Boris Johnson used his keynote speech at this year’s Tory Party conference to urge people to return to their offices this autumn.
Carrie, his wife is determined to show her dedication to hard work.
I hear she’s planning to take no maternity leave after she gives birth to her second child, which is due around Christmas.
Carrie Johnson, Damian Aspinall, and the Cheetahs of an Aspinall Foundation Zoo
Carrie (33), is the head of communications at Aspinall Foundation. This foundation runs Kent’s wildlife parks and allows animals to be released back into nature.
She’s been working with her boss, the casino and safari park heir Damian Aspinall, on negotiations with the Kenyan government about ambitious plans to send a herd of elephants to Africa next year.
‘She is completely dedicated to releasing these elephants in the wild and wants to be fully involved in the process,’ one of her friends tells me.
‘Carrie is a hard worker and will be able to juggle it with having a newborn — she’s already been working while looking after 18-month-old Wilf and a very spirited Jack Russell, Dilyn.’

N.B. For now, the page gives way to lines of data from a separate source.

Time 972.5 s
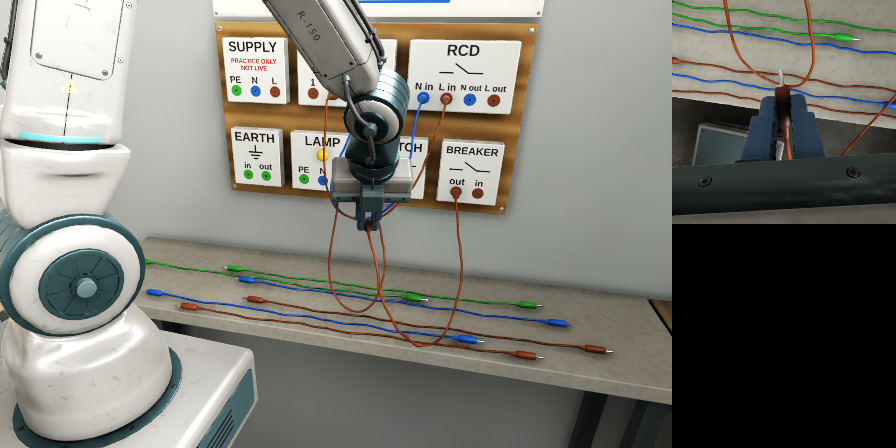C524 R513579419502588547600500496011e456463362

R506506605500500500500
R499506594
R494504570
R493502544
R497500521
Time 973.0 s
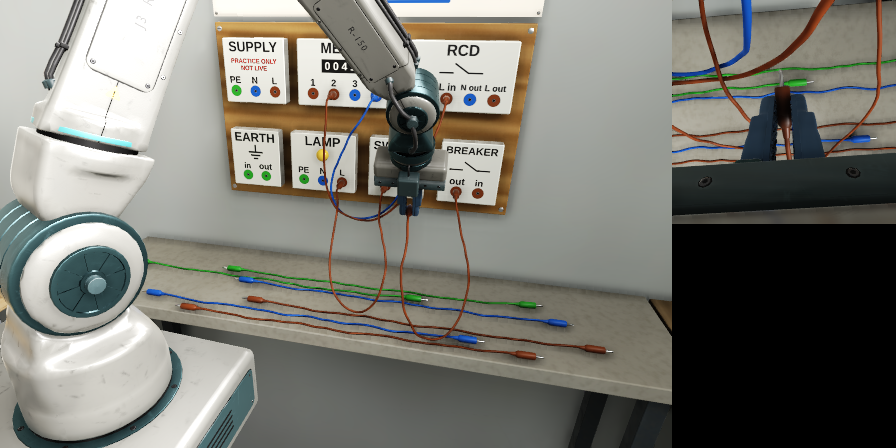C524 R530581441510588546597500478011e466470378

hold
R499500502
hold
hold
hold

It would be a highly unusual move, as women are legally allowed to take up to a year’s maternity leave, with up to 39 weeks paid by their employer.
‘I hear she’s planning to take no maternity leave after she gives birth to her second child, which is due around Christmas,’ Richard Eden says
As such, the Aspinall Foundation has stopped advertising for maternity coverage for this position.
The baby will be Boris’s seventh child by three mothers. Boris has four children now with Marina Wheeler (his second wife), and one daughter from an extra-marital relationship he had with Helen Macintyre, an art specialist.
Carrie is certainly not an easy task with these elephants. The project — a world-first — involves building bespoke crates for the herd, which weighs 25 tonnes.
They will then travel more than 4,500 miles to Kenya via a Boeing 747.